Multilingual Natural Language Processing @ Sapienza: 2021

Wednesday, June 2, 2021

Lecture 25 (27/05/2021, 3 hours): encoder-decoder architecture; multilingual Semantic Parsing; Neural Machine Translation

Introduction to multilingual Semantic Parsing. Abstract Meaning Represenatation. Introduction to machine translation (MT) and history of MT. Overview of statistical MT. Beam search for decoding. Introduction to neural machine translation: the encoder-decoder neural architecture. The BLEU evaluation score. Performances and recent improvements. Neural MT: the encoder-decoder architecture; BART; advantages; results. Attention in NMT. Additional uses of the encoder-decoder architecture: Generationary.

Closing of the course!

Monday, May 24, 2021

Lecture 24 (24/5/2021, 3 hours): more on WSD; Homework 3: WSD of Word-in-Context data; Semantic Role Labeling

More on Word Sense Disambiguation. Homework 3: WSD of Word-in-Context datasets. From word to sentence representations. Semantic roles. Resources: PropBank, VerbNet, FrameNet, VerbAtlas. Semantic Role Labeling (SRL). State-of-the-art neural approaches.

Thursday, May 20, 2021

Lecture 23 (20/05/2021, 2.15 hours): Supervised and Knowledge-Based Word Sense Disambiguation

Introduction to Word Sense Disambiguation. Elements necessary for performing WSD. Supervised vs. unsupervised vs. knowledge-based WSD. Supervised WSD techniques. Neural WSD: LSTM and Transformer-based approaches. Integration of knowledge and neural WSD.

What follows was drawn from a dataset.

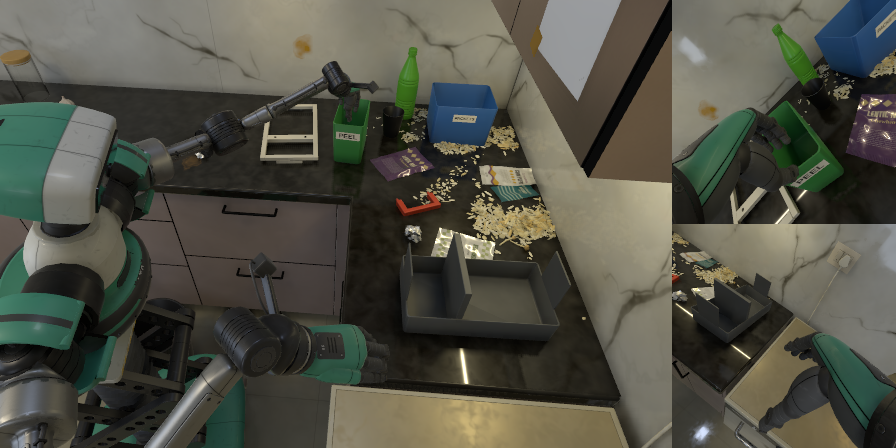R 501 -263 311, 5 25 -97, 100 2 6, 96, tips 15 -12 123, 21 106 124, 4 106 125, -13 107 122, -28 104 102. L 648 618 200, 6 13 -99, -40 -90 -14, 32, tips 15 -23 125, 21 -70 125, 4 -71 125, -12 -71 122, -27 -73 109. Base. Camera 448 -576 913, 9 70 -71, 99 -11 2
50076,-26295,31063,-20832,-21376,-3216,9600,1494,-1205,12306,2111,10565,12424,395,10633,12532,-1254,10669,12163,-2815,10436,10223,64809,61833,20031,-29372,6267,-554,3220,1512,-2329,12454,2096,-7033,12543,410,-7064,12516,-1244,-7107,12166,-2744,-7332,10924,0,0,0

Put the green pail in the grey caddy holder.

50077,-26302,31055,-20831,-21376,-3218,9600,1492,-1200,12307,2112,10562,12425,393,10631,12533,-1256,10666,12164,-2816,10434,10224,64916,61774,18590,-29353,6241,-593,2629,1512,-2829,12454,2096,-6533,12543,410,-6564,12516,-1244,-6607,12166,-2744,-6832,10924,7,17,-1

Lecture 22 (17/05/2021, 2.15 hours): BERT, GLUE and SuperGLUE benchmarks, Word Sense Disambiguation

Byte Pair Encodings (BPEs). BERT. RoBERTa. XLM-R. Evaluation: GLUE and SuperGLUE benchmarks.

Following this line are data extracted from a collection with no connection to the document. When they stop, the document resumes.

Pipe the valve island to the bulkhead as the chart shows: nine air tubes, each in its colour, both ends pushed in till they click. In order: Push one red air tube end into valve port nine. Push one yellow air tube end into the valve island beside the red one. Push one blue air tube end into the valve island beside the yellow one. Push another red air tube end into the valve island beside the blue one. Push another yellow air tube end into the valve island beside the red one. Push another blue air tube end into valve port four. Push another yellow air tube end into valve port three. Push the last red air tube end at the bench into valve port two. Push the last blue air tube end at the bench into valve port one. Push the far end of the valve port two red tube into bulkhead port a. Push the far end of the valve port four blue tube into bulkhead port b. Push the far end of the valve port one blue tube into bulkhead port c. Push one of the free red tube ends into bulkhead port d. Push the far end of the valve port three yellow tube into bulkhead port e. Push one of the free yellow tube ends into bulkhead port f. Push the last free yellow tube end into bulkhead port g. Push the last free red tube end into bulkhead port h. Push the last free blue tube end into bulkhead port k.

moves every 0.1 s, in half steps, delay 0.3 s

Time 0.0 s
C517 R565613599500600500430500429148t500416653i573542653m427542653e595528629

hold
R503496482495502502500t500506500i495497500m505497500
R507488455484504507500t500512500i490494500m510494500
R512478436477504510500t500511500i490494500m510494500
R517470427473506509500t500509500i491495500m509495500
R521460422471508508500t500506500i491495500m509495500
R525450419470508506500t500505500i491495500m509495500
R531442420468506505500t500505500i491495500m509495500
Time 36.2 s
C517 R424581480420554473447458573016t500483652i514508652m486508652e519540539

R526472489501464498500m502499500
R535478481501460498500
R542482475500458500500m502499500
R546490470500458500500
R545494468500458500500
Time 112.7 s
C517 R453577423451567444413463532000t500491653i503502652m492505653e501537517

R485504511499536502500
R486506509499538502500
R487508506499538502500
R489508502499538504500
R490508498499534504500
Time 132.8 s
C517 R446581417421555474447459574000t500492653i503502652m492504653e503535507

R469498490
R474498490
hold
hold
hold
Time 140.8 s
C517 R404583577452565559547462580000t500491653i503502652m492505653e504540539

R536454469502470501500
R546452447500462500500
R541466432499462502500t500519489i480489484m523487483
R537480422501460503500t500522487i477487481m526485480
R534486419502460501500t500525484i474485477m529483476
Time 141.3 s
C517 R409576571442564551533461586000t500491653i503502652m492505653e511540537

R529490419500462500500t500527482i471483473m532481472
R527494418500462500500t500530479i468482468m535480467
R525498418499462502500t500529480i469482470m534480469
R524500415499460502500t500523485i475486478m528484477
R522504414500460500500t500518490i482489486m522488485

Introduction to Natural Language Understanding (NLU): Word Sense Disambiguation, Semantic Role Labeling, Semantic Parsing. Lexical substitution.

Friday, May 14, 2021

Lecture 21 (13/05/2021, 2.5 hours): attention and Transformers

Introduction to the attention in deep learning: motivation, attention scores, approaches. The Transformer architecture. Introduction to BERT.

Monday, May 10, 2021

Lecture 20 (10/05/2021, 3 hours): bilingual embeddings, contextualized word embeddings, ELMo + homework 2

More on semantic vector representations. Bilingual and multilingual embeddings. Contextualized word embeddings. ELMo. Presentation of homework 2: aspect-based sentiment analysis

Thursday, May 6, 2021

Lecture 19 (06/05/2021, 2 hours): attention

Introduction to attention (via the Question Answering task). PyTorch notebook.

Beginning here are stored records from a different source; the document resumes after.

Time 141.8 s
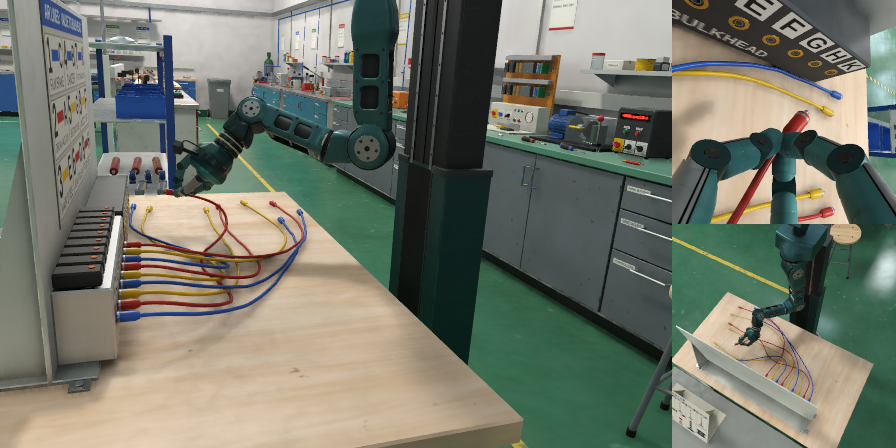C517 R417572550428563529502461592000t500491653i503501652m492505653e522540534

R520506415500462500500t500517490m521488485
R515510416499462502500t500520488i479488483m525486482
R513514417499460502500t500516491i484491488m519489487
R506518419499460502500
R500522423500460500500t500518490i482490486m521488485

Lecture 18 (03/05/2021, 2 hours): neural language modeling

Introduction to Neural Language Modeling with LSTMs. Issues and advantages. PyTorch Notebook.

Friday, April 30, 2021

Lecture 17 (29/04/2021, 2 hours): semantic vector representations: SensEmbed and NASARI; linkage to BabelNet

Semantic vector representations: importance of their multilinguality; linkage to BabelNet; latent vs. explicit representations; monolingual vs. multilingual representations. The NASARI lexical, unified and embedded representations.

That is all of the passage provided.